In 2007 Dr Patrick Greene, CEO of Museums Victoria, discovered Gustav Mützel's 1862 engravings of findings from the Blandowski expedition, including a depiction of Jarijari in 1857, observed at Mondellimin (now Merbein, Victoria). In the background of this engraving a child can be seen kicking the "ball" with others attempting to catch it, the caption translated from German reads "A group of children is playing with a ball. The ball is made out of typha roots (roots of the bulrush). It is not thrown or hit with a bat, but is kicked up in the air with a foot. The aim of the game - never let the ball touch the ground".

In 2010 Football Federation Australia (FFA) in its Australian 2022 FIFA World Cup bid, connected the Australian Sports Commission's Edwards-based game to Mützel's image and cited the similarity to football (soccer) as evidence that football (soccer) had a history in Australia stretching back thousands of years. Rod Allen, FFA media relations was quoted "We'd hope a wider knowledge of Woggabaliri might encourage more indigenous kids to play football".

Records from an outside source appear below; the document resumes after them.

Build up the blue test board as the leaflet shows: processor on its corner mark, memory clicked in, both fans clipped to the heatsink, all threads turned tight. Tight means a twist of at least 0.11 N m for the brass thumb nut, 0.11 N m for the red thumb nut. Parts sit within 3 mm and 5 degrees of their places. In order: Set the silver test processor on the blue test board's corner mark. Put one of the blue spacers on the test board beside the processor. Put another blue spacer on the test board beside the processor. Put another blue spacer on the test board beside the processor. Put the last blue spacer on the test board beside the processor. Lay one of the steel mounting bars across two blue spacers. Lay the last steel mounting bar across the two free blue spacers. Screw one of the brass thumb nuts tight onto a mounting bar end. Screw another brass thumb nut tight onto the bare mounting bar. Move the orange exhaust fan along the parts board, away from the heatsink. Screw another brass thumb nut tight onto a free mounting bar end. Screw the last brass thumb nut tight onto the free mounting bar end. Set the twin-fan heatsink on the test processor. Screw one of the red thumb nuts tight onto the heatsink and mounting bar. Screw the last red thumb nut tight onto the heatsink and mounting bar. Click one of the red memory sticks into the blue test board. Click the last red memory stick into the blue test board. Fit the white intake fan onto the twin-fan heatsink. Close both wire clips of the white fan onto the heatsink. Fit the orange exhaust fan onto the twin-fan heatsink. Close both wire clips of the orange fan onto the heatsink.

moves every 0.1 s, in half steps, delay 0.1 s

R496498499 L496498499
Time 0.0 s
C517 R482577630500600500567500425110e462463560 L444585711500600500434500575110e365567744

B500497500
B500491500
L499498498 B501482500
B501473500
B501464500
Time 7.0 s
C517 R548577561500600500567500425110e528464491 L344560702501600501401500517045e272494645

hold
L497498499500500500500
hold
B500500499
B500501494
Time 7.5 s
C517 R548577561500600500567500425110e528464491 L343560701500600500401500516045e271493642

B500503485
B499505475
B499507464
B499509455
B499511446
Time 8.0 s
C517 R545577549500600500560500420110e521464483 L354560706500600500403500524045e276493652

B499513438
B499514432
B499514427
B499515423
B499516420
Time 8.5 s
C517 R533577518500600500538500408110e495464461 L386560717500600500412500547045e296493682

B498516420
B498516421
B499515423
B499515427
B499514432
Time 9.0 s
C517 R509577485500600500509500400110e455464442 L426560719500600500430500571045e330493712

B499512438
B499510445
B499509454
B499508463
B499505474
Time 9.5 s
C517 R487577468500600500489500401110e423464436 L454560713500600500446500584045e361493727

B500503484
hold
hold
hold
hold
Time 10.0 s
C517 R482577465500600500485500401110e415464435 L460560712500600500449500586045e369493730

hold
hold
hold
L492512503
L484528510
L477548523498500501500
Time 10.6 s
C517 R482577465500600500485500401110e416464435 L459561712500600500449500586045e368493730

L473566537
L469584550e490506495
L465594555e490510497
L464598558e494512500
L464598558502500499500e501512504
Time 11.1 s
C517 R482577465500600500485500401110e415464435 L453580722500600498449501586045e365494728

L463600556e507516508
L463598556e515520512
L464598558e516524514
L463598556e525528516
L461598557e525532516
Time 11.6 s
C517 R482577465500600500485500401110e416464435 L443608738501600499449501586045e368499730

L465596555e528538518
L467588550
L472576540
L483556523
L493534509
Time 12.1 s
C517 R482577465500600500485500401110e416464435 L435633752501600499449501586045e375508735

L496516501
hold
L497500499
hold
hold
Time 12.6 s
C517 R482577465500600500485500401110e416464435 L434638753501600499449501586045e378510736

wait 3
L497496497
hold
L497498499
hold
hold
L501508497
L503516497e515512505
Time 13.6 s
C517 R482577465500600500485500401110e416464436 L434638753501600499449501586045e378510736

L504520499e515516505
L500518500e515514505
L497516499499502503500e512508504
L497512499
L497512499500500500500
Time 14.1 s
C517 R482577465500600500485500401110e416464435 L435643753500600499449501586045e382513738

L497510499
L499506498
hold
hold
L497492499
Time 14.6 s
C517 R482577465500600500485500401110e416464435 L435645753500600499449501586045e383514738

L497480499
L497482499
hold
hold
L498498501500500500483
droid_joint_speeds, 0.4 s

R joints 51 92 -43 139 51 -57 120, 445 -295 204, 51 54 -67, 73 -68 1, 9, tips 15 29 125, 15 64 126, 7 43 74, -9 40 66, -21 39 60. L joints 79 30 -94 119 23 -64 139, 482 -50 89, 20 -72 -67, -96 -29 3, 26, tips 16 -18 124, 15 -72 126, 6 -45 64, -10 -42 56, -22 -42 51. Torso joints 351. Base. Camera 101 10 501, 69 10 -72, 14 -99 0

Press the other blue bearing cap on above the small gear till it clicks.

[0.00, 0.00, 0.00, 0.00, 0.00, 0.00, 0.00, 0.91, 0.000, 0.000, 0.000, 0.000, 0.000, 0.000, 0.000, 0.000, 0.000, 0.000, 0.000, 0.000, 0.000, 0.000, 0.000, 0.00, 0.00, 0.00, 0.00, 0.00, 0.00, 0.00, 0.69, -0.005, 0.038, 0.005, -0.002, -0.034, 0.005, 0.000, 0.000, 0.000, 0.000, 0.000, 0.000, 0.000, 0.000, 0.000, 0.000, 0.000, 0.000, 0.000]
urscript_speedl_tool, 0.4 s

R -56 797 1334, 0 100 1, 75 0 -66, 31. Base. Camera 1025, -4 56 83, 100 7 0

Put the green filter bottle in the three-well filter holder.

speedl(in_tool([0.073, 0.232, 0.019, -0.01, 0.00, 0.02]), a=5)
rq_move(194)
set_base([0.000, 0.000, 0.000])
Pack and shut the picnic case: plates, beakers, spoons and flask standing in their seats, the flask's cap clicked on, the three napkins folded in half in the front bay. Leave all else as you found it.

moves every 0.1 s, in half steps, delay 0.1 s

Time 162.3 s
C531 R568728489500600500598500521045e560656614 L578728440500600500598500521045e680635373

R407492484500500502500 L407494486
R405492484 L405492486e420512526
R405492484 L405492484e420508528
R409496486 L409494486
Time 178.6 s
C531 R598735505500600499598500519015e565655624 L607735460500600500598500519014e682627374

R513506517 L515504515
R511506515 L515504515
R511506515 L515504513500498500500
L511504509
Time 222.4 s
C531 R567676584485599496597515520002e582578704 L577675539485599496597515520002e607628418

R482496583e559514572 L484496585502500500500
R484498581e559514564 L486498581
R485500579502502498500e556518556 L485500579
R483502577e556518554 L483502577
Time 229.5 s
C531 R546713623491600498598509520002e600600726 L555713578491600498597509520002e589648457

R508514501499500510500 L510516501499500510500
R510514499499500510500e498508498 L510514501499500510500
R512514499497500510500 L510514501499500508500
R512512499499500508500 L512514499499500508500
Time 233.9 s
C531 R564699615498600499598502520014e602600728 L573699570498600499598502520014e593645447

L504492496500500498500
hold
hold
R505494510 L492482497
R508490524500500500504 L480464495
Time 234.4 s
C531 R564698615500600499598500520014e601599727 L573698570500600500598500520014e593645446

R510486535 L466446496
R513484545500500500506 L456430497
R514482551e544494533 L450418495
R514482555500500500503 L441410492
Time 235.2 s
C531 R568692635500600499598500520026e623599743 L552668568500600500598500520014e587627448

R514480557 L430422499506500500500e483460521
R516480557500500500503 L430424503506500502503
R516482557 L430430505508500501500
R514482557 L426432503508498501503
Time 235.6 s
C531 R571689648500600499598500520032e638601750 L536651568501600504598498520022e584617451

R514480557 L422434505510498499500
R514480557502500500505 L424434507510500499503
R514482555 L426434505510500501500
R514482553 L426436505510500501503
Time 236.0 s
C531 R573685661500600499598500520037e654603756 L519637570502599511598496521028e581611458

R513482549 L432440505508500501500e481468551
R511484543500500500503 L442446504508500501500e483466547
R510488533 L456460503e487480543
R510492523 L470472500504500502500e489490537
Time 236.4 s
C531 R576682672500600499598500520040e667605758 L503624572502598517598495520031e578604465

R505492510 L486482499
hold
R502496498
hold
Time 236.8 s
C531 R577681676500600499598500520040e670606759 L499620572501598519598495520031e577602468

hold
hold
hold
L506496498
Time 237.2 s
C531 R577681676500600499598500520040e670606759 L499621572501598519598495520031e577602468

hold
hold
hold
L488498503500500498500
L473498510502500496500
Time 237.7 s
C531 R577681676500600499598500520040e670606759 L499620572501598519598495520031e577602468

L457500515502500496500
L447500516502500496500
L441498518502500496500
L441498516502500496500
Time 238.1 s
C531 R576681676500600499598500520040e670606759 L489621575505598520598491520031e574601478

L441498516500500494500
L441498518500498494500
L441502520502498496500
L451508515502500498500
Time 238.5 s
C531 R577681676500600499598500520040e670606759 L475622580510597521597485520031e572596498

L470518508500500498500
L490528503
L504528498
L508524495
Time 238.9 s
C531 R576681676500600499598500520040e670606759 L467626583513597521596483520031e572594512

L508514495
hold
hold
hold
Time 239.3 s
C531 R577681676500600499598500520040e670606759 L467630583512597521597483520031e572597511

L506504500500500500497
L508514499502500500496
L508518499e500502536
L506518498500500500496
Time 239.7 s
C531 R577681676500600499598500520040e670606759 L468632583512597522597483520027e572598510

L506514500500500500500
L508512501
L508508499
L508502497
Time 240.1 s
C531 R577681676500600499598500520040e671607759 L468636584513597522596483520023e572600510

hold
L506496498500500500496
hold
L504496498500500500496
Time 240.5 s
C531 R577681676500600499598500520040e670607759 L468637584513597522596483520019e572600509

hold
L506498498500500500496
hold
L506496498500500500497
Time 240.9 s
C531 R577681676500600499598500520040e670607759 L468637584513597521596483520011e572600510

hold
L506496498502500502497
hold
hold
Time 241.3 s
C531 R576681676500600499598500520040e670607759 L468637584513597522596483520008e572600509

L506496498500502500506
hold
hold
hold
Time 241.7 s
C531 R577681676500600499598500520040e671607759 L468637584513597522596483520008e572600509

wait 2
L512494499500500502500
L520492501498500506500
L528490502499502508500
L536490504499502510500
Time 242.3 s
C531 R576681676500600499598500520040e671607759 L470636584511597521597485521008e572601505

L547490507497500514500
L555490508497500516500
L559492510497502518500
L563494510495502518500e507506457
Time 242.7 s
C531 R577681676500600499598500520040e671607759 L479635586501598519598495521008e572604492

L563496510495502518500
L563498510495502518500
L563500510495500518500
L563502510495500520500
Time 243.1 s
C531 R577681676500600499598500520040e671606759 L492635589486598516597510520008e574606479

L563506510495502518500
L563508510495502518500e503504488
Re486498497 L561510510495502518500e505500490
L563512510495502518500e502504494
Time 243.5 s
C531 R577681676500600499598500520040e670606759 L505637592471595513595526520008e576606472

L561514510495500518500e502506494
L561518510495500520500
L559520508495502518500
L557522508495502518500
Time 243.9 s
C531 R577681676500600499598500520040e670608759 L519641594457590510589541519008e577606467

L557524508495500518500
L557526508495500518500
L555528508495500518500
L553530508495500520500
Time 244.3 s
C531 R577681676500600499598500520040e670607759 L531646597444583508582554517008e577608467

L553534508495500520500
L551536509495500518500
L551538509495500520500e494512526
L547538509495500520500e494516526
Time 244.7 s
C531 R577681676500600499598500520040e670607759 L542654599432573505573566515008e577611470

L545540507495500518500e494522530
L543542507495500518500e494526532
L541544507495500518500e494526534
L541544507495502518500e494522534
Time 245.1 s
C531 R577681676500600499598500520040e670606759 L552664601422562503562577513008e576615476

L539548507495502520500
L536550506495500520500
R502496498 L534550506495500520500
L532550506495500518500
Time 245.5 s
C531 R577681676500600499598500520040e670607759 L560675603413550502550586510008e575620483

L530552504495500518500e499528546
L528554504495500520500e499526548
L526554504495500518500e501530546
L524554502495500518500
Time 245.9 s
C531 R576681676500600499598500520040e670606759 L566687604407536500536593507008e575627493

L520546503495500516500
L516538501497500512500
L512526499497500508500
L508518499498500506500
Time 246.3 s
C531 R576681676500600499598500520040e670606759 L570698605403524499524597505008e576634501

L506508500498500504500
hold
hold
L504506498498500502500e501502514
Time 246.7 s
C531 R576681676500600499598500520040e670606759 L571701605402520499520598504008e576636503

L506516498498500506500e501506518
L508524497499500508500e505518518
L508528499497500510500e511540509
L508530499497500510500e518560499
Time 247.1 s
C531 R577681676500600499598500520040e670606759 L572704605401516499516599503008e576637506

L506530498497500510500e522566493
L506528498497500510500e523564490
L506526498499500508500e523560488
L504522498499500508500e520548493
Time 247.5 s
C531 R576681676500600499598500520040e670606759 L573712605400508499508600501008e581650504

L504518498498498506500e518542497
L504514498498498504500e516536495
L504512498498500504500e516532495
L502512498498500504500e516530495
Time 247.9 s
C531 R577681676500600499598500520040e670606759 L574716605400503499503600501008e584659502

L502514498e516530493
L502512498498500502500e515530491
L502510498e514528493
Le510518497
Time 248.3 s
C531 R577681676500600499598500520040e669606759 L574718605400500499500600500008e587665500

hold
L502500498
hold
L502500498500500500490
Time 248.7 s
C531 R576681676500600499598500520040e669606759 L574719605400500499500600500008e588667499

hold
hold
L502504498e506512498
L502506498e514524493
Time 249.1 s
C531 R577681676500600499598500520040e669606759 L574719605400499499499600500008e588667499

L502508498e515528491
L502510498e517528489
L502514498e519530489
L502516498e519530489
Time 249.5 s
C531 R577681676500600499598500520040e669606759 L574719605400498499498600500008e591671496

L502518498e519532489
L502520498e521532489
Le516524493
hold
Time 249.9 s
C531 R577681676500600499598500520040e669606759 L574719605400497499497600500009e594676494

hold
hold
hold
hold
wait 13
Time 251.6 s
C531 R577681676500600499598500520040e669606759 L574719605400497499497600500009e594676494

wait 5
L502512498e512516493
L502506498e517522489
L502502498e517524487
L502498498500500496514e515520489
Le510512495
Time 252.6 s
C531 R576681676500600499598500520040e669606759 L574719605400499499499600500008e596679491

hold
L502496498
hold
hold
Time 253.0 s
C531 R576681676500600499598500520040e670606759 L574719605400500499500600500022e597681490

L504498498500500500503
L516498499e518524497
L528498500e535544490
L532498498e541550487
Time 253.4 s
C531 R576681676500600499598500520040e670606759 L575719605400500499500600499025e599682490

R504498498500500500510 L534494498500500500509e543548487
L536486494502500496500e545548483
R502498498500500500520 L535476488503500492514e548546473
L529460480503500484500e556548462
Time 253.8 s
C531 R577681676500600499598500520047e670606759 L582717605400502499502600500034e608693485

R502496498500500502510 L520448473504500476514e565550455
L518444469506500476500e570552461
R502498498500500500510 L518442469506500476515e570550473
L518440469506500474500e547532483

=== John Maynard research ===
Historian John Maynard, in his 2011 book The Aboriginal Soccer Tribe, reiterating the FFA's attribution of Mützel's image, proclaimed it as Australia's first football game, and strongly link it to the modern game of association football (soccer). The 2011 bestseller received a Deadly Award for Outstanding Achievement in Literature. Maynard's book and its reference to Woggabaliri was subsequently widely cited. A passionate soccer fan, following his Ph.D at the University of Newcastle in 2003, Maynard began studying Aboriginal involvement in 2004, writing in 2008 of the significant under-representation of Indigenous Australians in the "world game" in comparison to Australian football. Former soccer player Craig Foster in 2011 wrote an opinion piece supporting Maynard's theory connecting Woggabaliri with soccer.

==Hoax claims==
In 2010, Ian Syson of The Footy Almanac alleged that Woggabaliri was a hoax perpetrated by the Australian Sports Commission to further Australia's World Cup bid. He pointed out the similarity between the words "Woggabaliri" and "wogball", a derogatory Australian slang term for soccer, suggesting that the choice of name may be tongue-in-cheek.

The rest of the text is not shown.